Il primo difetto è stato desunto dall’esame
di un problema tanto noto quanto trascurato.
Negli USA, una persona che si rivolge ad un servizio di diagnosi e cura per una
sofferenza psichica, in un numero notevolmente elevato di casi, anziché
ricevere una definizione del suo disturbo che esprima in una sintesi clinica le
ragioni del suo stato, riceve quattro o cinque diagnosi che corrispondono ad
altrettante categorie del DSM. Alla luce delle attuali conoscenze sulla
patogenesi dei disturbi mentali appare alquanto improbabile, se non addirittura
impossibile, che così tante persone siano affette allo stesso tempo da varie
sindromi: è ragionevole supporre che una causa biologica, come un alterato
sviluppo cerebrale, o una condizione prevalentemente acquisita, caratterizzata
da processi psichici disadattanti, siano responsabili di tutte le
manifestazioni sintomatologiche. E’ di questa opinione anche uno dei membri
dello staff dell’APA, Steven Hyman, che ha attribuito il problema delle diagnosi
multiple all’eccessiva somiglianza fra le checklists
che consentono di identificare i singoli disturbi.
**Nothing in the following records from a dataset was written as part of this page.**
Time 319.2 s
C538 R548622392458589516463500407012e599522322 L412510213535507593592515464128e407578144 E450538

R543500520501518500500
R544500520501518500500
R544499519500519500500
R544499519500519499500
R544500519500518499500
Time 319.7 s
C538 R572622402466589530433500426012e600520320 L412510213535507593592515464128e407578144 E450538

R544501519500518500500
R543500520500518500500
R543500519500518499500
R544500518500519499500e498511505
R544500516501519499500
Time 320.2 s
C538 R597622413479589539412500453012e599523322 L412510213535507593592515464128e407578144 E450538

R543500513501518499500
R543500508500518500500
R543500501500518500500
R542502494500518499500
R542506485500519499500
Potremmo dire che questo primo rilievo
riguarda la significatività delle
diagnosi poste secondo i metodi del manuale, anche se la commissione non si è
espressa in questi termini, e temo che questo modo di concettualizzare il
problema vada un po’ oltre la preparazione in semeiotica medica della media
degli esperti consultati. Cosa intendo per significatività?
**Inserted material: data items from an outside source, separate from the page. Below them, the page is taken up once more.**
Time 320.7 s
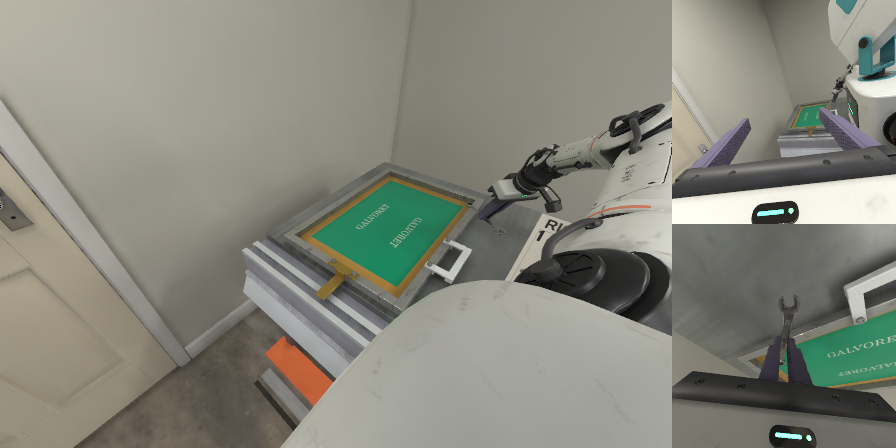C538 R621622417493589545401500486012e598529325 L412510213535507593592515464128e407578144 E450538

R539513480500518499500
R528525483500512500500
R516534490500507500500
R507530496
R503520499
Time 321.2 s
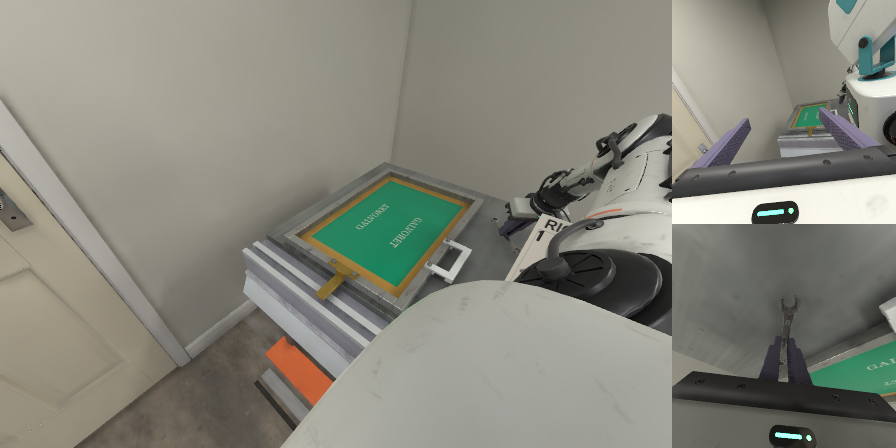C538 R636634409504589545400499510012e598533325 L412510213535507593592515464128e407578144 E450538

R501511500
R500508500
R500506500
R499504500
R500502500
In medicina, quando non si riesce a porre subito una diagnosi eziologica
precisa, si cerca di formulare un giudizio il più possibile vicino alla realtà
del processo patologico del paziente: il grado di vicinanza di tale giudizio
diagnostico coincide con il suo livello
di significatività. Poniamo il caso di una persona affetta da febbre
tifoide, la malattia infettiva causata da una salmonella detta eberthella tiphi o bacillo di Eberth: se
la diagnosi fosse, in attesa di approfondimenti, “sindrome febbrile”, sarebbe
poco significativa; se invece fosse “enterocolite infettiva”, la sua
significatività sarebbe notevole, in quanto prossima all’esatto accertamento
causale e già in grado di orientare verso un trattamento con antibiotici ad
azione intestinale. La definizione di “sindrome febbrile” non è in astratto
sbagliata, ma coglie un aspetto solo marginale del quadro clinico e non
fornisce alcuna informazione sulle possibili cause; pertanto, etichettare come sindrome febbrile una salmonellosi, in clinica medica è
considerato un errore.
Mi si perdoni questa breve digressione, nella
sua sostanza elementare per i medici, ma necessaria per introdurre al problema
della significatività coloro che
medici non sono. Ho scelto un esempio di medicina interna per dare un’idea
generale del concetto, ma nella clinica dei disturbi che affliggono la mente
non mancano certo condizioni che consentono di illustrare le differenze di significatività
fra modi diversi di leggere gli stessi sintomi. Possiamo, infatti, proporre un
equivalente psichiatrico dell’esempio della malattia infettiva.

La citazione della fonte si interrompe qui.